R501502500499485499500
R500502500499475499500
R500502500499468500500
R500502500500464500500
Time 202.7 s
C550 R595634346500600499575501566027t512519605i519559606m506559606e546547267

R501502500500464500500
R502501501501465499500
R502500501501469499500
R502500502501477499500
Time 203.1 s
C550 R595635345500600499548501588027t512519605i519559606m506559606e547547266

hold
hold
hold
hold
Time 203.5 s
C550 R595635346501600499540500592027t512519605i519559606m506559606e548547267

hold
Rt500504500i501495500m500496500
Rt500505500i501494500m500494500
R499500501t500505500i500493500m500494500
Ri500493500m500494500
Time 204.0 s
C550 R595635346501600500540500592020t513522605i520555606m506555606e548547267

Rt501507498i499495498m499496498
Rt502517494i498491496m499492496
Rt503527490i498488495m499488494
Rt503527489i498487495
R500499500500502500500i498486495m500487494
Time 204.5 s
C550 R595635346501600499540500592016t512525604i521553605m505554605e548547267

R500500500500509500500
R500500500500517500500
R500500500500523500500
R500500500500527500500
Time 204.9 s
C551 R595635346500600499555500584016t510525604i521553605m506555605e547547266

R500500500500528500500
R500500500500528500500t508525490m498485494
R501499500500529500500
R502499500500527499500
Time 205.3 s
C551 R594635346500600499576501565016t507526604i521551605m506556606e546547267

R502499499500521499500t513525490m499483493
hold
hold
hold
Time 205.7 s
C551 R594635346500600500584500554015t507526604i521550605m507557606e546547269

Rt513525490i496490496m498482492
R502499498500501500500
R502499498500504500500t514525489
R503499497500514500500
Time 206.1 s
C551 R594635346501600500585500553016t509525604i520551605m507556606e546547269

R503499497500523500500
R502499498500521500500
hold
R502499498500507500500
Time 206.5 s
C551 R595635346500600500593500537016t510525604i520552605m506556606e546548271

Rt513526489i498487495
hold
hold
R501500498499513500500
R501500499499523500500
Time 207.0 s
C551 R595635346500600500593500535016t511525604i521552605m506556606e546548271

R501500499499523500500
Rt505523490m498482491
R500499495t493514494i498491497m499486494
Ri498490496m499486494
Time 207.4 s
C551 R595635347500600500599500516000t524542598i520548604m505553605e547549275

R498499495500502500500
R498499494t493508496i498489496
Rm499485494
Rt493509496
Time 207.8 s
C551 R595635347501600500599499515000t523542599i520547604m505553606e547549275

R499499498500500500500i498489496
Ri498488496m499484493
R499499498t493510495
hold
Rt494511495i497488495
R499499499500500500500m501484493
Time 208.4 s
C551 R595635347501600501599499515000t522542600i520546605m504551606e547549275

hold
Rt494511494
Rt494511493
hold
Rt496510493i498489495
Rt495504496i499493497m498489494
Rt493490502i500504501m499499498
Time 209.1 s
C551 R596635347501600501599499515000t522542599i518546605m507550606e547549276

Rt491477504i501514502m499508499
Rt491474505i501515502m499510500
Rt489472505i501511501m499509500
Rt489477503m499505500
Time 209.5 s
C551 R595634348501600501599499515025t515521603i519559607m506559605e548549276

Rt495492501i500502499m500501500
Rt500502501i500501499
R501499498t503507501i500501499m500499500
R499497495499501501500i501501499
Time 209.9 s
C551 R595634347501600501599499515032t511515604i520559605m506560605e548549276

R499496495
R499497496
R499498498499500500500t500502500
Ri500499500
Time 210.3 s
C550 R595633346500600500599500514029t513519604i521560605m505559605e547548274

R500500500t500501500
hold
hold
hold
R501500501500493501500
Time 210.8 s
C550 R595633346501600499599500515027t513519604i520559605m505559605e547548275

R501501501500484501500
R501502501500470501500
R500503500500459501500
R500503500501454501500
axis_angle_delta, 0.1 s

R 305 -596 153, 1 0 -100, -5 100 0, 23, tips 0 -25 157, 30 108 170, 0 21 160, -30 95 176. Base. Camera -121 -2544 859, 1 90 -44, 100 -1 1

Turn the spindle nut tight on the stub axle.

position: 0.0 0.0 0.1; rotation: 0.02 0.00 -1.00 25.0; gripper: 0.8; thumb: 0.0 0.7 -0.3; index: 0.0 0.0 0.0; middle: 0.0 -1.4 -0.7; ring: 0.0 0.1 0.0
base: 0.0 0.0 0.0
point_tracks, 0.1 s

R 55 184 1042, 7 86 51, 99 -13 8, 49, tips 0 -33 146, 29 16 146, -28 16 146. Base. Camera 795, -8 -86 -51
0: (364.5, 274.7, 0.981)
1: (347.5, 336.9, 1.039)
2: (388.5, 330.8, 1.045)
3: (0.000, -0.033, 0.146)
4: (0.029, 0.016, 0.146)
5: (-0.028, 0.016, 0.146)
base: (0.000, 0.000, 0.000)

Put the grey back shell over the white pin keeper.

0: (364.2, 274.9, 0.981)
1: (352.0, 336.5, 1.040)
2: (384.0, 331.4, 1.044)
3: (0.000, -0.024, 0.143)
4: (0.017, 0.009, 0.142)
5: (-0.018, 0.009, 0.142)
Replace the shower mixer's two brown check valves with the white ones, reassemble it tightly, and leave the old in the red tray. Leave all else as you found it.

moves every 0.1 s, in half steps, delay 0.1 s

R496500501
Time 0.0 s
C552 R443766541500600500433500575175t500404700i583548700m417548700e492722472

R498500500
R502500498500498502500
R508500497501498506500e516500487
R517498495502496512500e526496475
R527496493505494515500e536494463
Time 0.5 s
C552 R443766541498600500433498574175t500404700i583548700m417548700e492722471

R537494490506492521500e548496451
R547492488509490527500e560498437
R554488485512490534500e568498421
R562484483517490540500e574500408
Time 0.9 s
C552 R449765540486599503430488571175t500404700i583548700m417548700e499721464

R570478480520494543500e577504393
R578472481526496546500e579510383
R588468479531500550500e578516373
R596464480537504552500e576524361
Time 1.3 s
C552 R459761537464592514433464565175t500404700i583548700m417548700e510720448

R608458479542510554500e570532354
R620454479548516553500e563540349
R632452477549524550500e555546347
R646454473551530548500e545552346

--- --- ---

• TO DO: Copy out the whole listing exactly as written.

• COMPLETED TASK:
R501502500499485499500
R500502500499475499500
R500502500499468500500
R500502500500464500500
Time 202.7 s
C550 R595634346500600499575501566027t512519605i519559606m506559606e546547267

R501502500500464500500
R502501501501465499500
R502500501501469499500
R502500502501477499500
Time 203.1 s
C550 R595635345500600499548501588027t512519605i519559606m506559606e547547266

hold
hold
hold
hold
Time 203.5 s
C550 R595635346501600499540500592027t512519605i519559606m506559606e548547267

hold
Rt500504500i501495500m500496500
Rt500505500i501494500m500494500
R499500501t500505500i500493500m500494500
Ri500493500m500494500
Time 204.0 s
C550 R595635346501600500540500592020t513522605i520555606m506555606e548547267

Rt501507498i499495498m499496498
Rt502517494i498491496m499492496
Rt503527490i498488495m499488494
Rt503527489i498487495
R500499500500502500500i498486495m500487494
Time 204.5 s
C550 R595635346501600499540500592016t512525604i521553605m505554605e548547267

R500500500500509500500
R500500500500517500500
R500500500500523500500
R500500500500527500500
Time 204.9 s
C551 R595635346500600499555500584016t510525604i521553605m506555605e547547266

R500500500500528500500
R500500500500528500500t508525490m498485494
R501499500500529500500
R502499500500527499500
Time 205.3 s
C551 R594635346500600499576501565016t507526604i521551605m506556606e546547267

R502499499500521499500t513525490m499483493
hold
hold
hold
Time 205.7 s
C551 R594635346500600500584500554015t507526604i521550605m507557606e546547269

Rt513525490i496490496m498482492
R502499498500501500500
R502499498500504500500t514525489
R503499497500514500500
Time 206.1 s
C551 R594635346501600500585500553016t509525604i520551605m507556606e546547269

R503499497500523500500
R502499498500521500500
hold
R502499498500507500500
Time 206.5 s
C551 R595635346500600500593500537016t510525604i520552605m506556606e546548271

Rt513526489i498487495
hold
hold
R501500498499513500500
R501500499499523500500
Time 207.0 s
C551 R595635346500600500593500535016t511525604i521552605m506556606e546548271

R501500499499523500500
Rt505523490m498482491
R500499495t493514494i498491497m499486494
Ri498490496m499486494
Time 207.4 s
C551 R595635347500600500599500516000t524542598i520548604m505553605e547549275

R498499495500502500500
R498499494t493508496i498489496
Rm499485494
Rt493509496
Time 207.8 s
C551 R595635347501600500599499515000t523542599i520547604m505553606e547549275

R499499498500500500500i498489496
Ri498488496m499484493
R499499498t493510495
hold
Rt494511495i497488495
R499499499500500500500m501484493
Time 208.4 s
C551 R595635347501600501599499515000t522542600i520546605m504551606e547549275

hold
Rt494511494
Rt494511493
hold
Rt496510493i498489495
Rt495504496i499493497m498489494
Rt493490502i500504501m499499498
Time 209.1 s
C551 R596635347501600501599499515000t522542599i518546605m507550606e547549276

Rt491477504i501514502m499508499
Rt491474505i501515502m499510500
Rt489472505i501511501m499509500
Rt489477503m499505500
Time 209.5 s
C551 R595634348501600501599499515025t515521603i519559607m506559605e548549276

Rt495492501i500502499m500501500
Rt500502501i500501499
R501499498t503507501i500501499m500499500
R499497495499501501500i501501499
Time 209.9 s
C551 R595634347501600501599499515032t511515604i520559605m506560605e548549276

R499496495
R499497496
R499498498499500500500t500502500
Ri500499500
Time 210.3 s
C550 R595633346500600500599500514029t513519604i521560605m505559605e547548274

R500500500t500501500
hold
hold
hold
R501500501500493501500
Time 210.8 s
C550 R595633346501600499599500515027t513519604i520559605m505559605e547548275

R501501501500484501500
R501502501500470501500
R500503500500459501500
R500503500501454501500
axis_angle_delta, 0.1 s

R 305 -596 153, 1 0 -100, -5 100 0, 23, tips 0 -25 157, 30 108 170, 0 21 160, -30 95 176. Base. Camera -121 -2544 859, 1 90 -44, 100 -1 1

Turn the spindle nut tight on the stub axle.

position: 0.0 0.0 0.1; rotation: 0.02 0.00 -1.00 25.0; gripper: 0.8; thumb: 0.0 0.7 -0.3; index: 0.0 0.0 0.0; middle: 0.0 -1.4 -0.7; ring: 0.0 0.1 0.0
base: 0.0 0.0 0.0
point_tracks, 0.1 s

R 55 184 1042, 7 86 51, 99 -13 8, 49, tips 0 -33 146, 29 16 146, -28 16 146. Base. Camera 795, -8 -86 -51
0: (364.5, 274.7, 0.981)
1: (347.5, 336.9, 1.039)
2: (388.5, 330.8, 1.045)
3: (0.000, -0.033, 0.146)
4: (0.029, 0.016, 0.146)
5: (-0.028, 0.016, 0.146)
base: (0.000, 0.000, 0.000)

Put the grey back shell over the white pin keeper.

0: (364.2, 274.9, 0.981)
1: (352.0, 336.5, 1.040)
2: (384.0, 331.4, 1.044)
3: (0.000, -0.024, 0.143)
4: (0.017, 0.009, 0.142)
5: (-0.018, 0.009, 0.142)
Replace the shower mixer's two brown check valves with the white ones, reassemble it tightly, and leave the old in the red tray. Leave all else as you found it.

moves every 0.1 s, in half steps, delay 0.1 s

R496500501
Time 0.0 s
C552 R443766541500600500433500575175t500404700i583548700m417548700e492722472

R498500500
R502500498500498502500
R508500497501498506500e516500487
R517498495502496512500e526496475
R527496493505494515500e536494463
Time 0.5 s
C552 R443766541498600500433498574175t500404700i583548700m417548700e492722471

R537494490506492521500e548496451
R547492488509490527500e560498437
R554488485512490534500e568498421
R562484483517490540500e574500408
Time 0.9 s
C552 R449765540486599503430488571175t500404700i583548700m417548700e499721464

R570478480520494543500e577504393
R578472481526496546500e579510383
R588468479531500550500e578516373
R596464480537504552500e576524361
Time 1.3 s
C552 R459761537464592514433464565175t500404700i583548700m417548700e510720448

R608458479542510554500e570532354
R620454479548516553500e563540349
R632452477549524550500e555546347
R646454473551530548500e545552346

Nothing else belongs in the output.